‘Hello,’ said the llama.
‘Hello,’ I replied, striving to maintain an air of nonchalance as one does when confronted by llamas. ‘I haven’t seen you for ages. Where’ve you been?’
‘I haven’t been anywhere,’ replied the llama.
‘You must have been somewhere,’ I countered.
‘Why?’
‘Everybody has to be somewhere,’ I reasoned hopefully. (The application of reason is always accompanied by an unaccountable hint of uncertainty in such situations.) ‘You’re here now, aren’t you? Here is somewhere.’
‘Am I? Is it? On what basis do you hold to such a presumption?’
‘On the basis that I can see you and hear you and I’m talking back to you.’
‘And you trust the apparent evidence of your eyes, ears and brain, do you, in spite of your being aware that the organs to which you ascribe such unquestioned validity are far from infallible?’
‘Ah, I see; we’re back to that one. You’re suggesting, not for the first time, that you’re a figment of my imagination, a hallucination even.’

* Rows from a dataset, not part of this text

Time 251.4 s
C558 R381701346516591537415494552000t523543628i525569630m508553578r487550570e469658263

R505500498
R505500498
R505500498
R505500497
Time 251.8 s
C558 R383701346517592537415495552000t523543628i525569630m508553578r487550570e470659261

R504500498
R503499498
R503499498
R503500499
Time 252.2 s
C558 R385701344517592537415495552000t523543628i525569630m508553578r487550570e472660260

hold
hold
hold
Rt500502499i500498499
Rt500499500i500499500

‘Well, shiver my Peruvian timbers all the way down to the tip of Tierra del Fuego,’ he said, feigning great surprise. ‘Am I really? That’s a lot of mountains you just covered.’

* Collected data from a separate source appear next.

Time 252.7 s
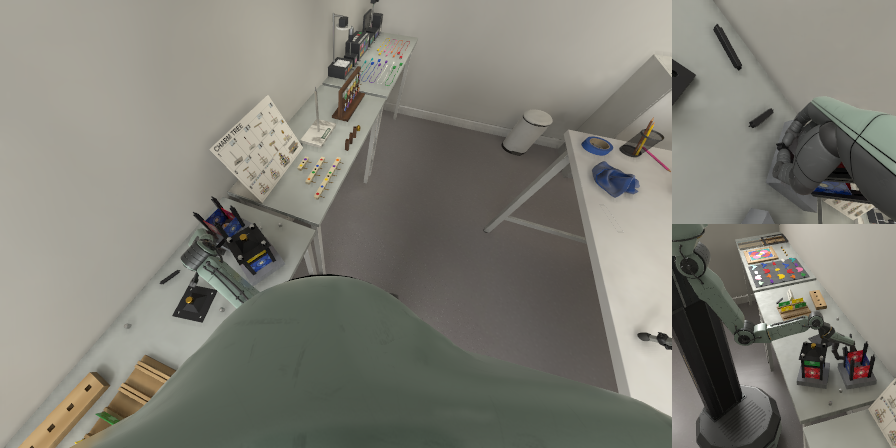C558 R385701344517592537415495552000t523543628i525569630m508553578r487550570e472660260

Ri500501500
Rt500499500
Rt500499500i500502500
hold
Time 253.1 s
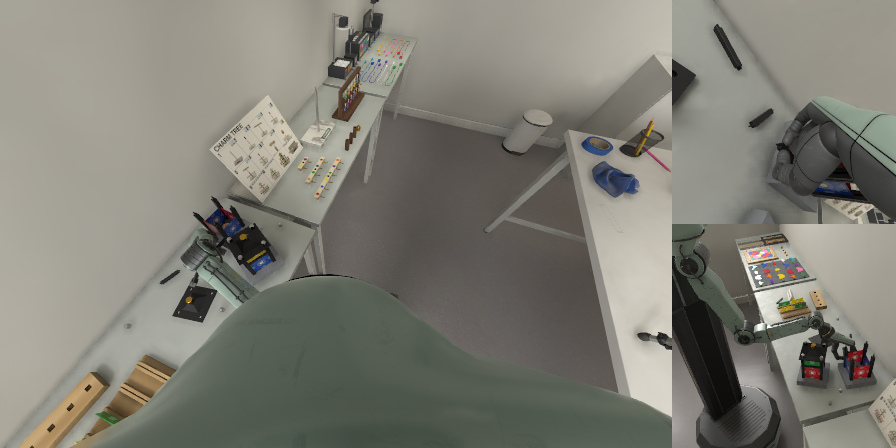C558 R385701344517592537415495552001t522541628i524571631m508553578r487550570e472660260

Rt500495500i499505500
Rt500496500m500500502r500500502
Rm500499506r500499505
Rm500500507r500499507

‘You know what?’ I offered, suddenly feeling emboldened. ‘Sometimes you don’t make sense.’
‘You may say that,’ he replied ruefully. ‘I wouldn’t care to comment.’
And then he cocked his head to one side and looked, apparently with some degree of purpose, into my eyes. I began to feel that I was once again sliding down that long, dark tunnel, the one down which I slithered after encountering the woman with amazingly dark eyes in Tesco. I shook myself and came back to the here and now, only to see him still staring at me but with an unmistakable look of smugness and mischief in his eyes.
‘On that note, I think I should leave,’ he said. ‘But before I go, there’s something I’m curious about.’
‘What’s that?’
‘That story you wrote, about the ghost called Mr Jonathon.’
‘You’ve read it?’
‘Of course. Would you rather I hadn’t?’
‘No. I just didn’t realise you paid me that much attention.’
‘You don’t realise very much most of the time, do you? I’ve noticed that about humans. Actually, I was going to ask you the question at the time, but that dark stuff hanging around you didn’t smell at all pleasant, so I changed my mind.’
‘I was depressed.’
‘I know. I sympathised.’
‘Did you?’
‘No, I decided to be facetious for a change. But anyway, the question I have is this: At the end of the story, the little girl – I don’t remember her name – says to her mother that Mr Jonathon instructs them to get a dog. Why?’
‘I don’t know really. It just came to me. I suppose I felt that it introduced a note of uncertainty – you know, left a question mark in the mind of the reader.’
‘I see, so one small part of your brain does work after all. That’s encouraging. I'll probably visit you again one fine day, or un-fine day, or whatever... Who can tell? Goodbye.’
And then he disappeared. What is one to make of it all?